Мисс Лопес помолчала и осторожно спросила:

— Ковбой?

— Вряд ли. Ковбои — пижоны. У них шляпы, сапожки… А это человек простой, природный. У него нет стремления к карьере или деньгам.

— И к женщинам.

— Ему надо найти такую же, как он сам. Любая другая для него страшна, ужасна, непонятна. Вы ведь знаете, как действует раскраска лица, например. У ваших индейцев. Татуировки. Женщины сейчас создают телесную оболочку, внутри которой прячется дьявол.

— Вам тоже не нравятся современные женщины?

— Нет, что вы! Они меня оглушают. Но мне кажется, что отношения мужчины и женщины должны быть доверчивыми, а не воинственными.

— Вы квакер?

— Наверное… Я думаю, что квакеры или мормоны не дают вашему обществу погибнуть. У вас очень уязвимая цивилизация. Вы можете погибнуть от сквозняка.

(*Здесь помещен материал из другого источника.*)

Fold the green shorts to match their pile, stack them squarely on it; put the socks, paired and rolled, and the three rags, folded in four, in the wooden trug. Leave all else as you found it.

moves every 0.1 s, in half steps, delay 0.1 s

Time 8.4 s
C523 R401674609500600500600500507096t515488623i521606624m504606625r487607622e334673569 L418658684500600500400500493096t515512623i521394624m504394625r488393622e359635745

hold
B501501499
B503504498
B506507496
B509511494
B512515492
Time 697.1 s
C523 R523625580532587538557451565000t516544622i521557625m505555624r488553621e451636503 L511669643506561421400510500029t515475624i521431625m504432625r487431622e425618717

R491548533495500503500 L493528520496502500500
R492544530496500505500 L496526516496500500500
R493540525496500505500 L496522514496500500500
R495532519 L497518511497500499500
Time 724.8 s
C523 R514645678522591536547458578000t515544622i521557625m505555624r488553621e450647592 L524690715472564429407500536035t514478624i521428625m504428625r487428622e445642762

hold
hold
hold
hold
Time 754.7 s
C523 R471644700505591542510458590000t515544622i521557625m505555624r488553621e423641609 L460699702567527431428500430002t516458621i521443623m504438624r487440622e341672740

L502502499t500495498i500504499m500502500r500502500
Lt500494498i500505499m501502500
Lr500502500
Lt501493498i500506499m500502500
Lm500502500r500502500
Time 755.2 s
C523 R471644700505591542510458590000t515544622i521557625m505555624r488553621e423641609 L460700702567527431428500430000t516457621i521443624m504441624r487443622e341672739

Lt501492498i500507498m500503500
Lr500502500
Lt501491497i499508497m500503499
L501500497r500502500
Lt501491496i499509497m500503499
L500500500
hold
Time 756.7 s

— Типун тебе на язык! — резко сказал Борис. Он всегда был западником.

СИНИЕ ГЛАЗА, ВЫГОРЕВШАЯ ЧЕЛКА И ЮНАЯ КОЖА

Иногда увидишь в кино: синие глаза, выгоревшая челка и юная кожа. Впереди — парашютный ранец, сзади ранец. В воздухе распластывается. На воде мчится в обрезанной лыжей или голой пяткой рытвине, стальной хваткой вцепившись в фал. Летит в снежной метели в гигантском слаломе. На паркете, совершенно обнаженная, на высоких каблуках, ввинчивается тонко очиненным телом во вращение и застывает параллельно полу. Просто Дженнифер Лопес. И такова в жизни.

Но в жизни — где она? Где-то должна быть.

— Ау, — сказала Дженнифер Лопес. — Я здесь.

ВЕСНА В ДАГЕСТАНЕ

И что ее занесло в мае на Каспийское море, в район Дербента?

Прочла о Воротах Кавказа и поехала. Загореть, а заодно полюбоваться древностями.

Пришла на пляж. Пусто, лишь вдалеке — люди в черных кепках. Море унылое, песок горячий. Постелила покрывальце, разделась и легла.

Обмерла, когда восемь человек в черных кепках быстрым шагом двинулись к ней.

Вспомнила рассказы Джека Лондона о том, что нельзя показывать страх. Накинула на лицо полотенце.

Шуршало море, подталкивая волны на песок.

Минут через десять тишины, но явного присутствия вокруг, медленно стянула полотенце с лица.

Все восемь сидели на корточках, как грифы, и наблюдали тело. Снова надвинула полотенце на лицо.

Так и лежала больше часа, пока не подошла группа молодежи, смеющейся и без акцента.

К вечеру тело вспухло, приобрело вареный цвет.

Но не плакала.

Когда уезжала из Дербента, синие глаза, которыми она окинула город…

И город, помнящий Степана Разина, казалось, поежился.